静かなSurface RTデビューとビジネスタブレットの標準化(2/2 ページ)

» 2013年03月25日 08時00分 公開
[浅井英二,ITmedia]
前のページへ 1|2       

 WindowsタブレットがiPadやAndroidの後塵を拝してしまったのは、企業(ビジネス)タブレットの標準化という視点では残念だった。Windows VistaにタブレットPCの機能を標準搭載するなど、Microsoftも新しいユーザーインタフェースやフォームファクターに対してずいぶんと以前から取り組んできたが、自ら市場をつくることはできなかった。現在、Windows 8を搭載したタブレットを販売している主なベンダーは、ASUS、Acer、Dell、HP、富士通、ONKYOくらいだろうか。日本の企業がある程度のボリュームで導入しようとすると選択肢はあまり多くない。パナソニックにも「TOUGHPAD」という製品ラインがあるが、特殊な用途向けとみるべきだろう。

PCはビジネスマンの武器、最新のテクノロジーを

 世界最大のPCメーカーであるHewlett-Packardの日本法人でPCやタブレットなどの事業を統括する岡隆史副社長は、「PCはビジネスマンが戦うためのツール。生産性を上げ、それを成果につなげる武器だ。使い方に適した姿かたちや性能が選べなければならない」と胸を張るが、日本企業の大半がWindows 7への更新を進めている段階では、国産ベンダーがWindowsタブレットに力を入れられないのも仕方がないのか。

 岡氏によれば、同社のWindowsタブレット(ElitePad)を含めた幅広い製品ラインアップは、世界中の企業顧客に支えられているものだという。実のところ、同社のワールドワイドのPC総出荷台数のうち日本HPの出荷台数が占める割合は2.5%に過ぎない(2012年実績)。日本市場では第4位、シェア約10%、特に企業向けPCでは第3位、シェアは約15%の同社だが、その顧客は世界170カ国で事業を展開するHPのグローバルなスケールメリットを享受できる。たとえ日本市場では数千台の需要でもグローバルでは何十万台にもなり、HPはワークステーション/デスクトップからシンクライアントやタブレットまで幅広い製品ラインアップを維持できている。

 「欧米企業は、リーマンブラザーズ破たん後の金融危機や欧州の金融危機にあっても、最新のPC調達を継続してきた。テクノロジーが差別化要素となることを理解しているからだ」(岡氏)
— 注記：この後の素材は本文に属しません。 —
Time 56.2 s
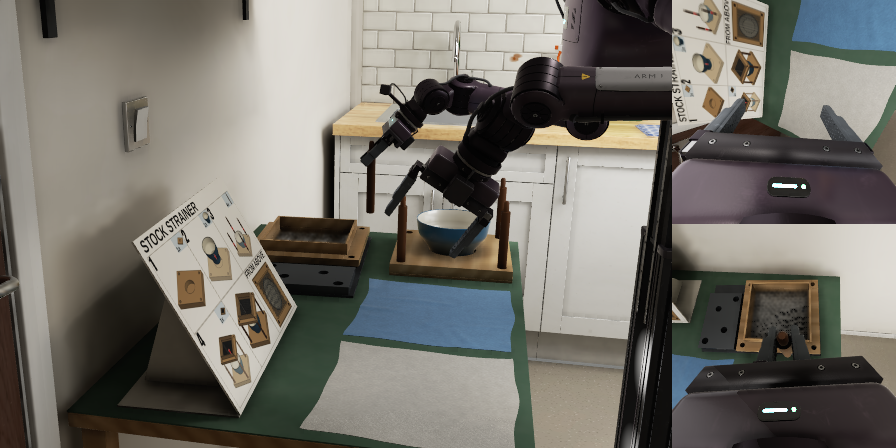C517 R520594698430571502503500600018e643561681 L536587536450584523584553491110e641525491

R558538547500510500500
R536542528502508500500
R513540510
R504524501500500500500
 一方、日本の企業の多くは、調達一本化などの努力でコストの低減に成功したものの、PCは社員が戦うためのツール、という認識が薄く、テクノロジーで差をつけるという発想にも乏しい。調達部門も生産性への貢献、ビジネスの差別化という視点ではなく、「新入社員用に何台をこの予算で」という考え方だ。

 「毎朝、社員が出社し、PCの電源を入れて数分待たされるとしたら、これを人件費に換算するだけでも最新のテクノロジーを導入する価値は理解できるだろう。客先に持ち歩くデバイスも同じ。その場で価格や納期を回答できれば、セールスのスタイルも変わる」と岡氏。

 岡氏は、「テクノロジーと造りの優れた、HPにしかないPC製品をこれからも幅広くラインアップしていく」と話すが、それこそ国産ベンダーが得意とするところではなかったのか。PC業界におけるサバイバル競争の厳しさを痛感するとともに、「軽薄短小」の技術や匠の技で一日の長がある国産ベンダーの頑張りにも期待したい。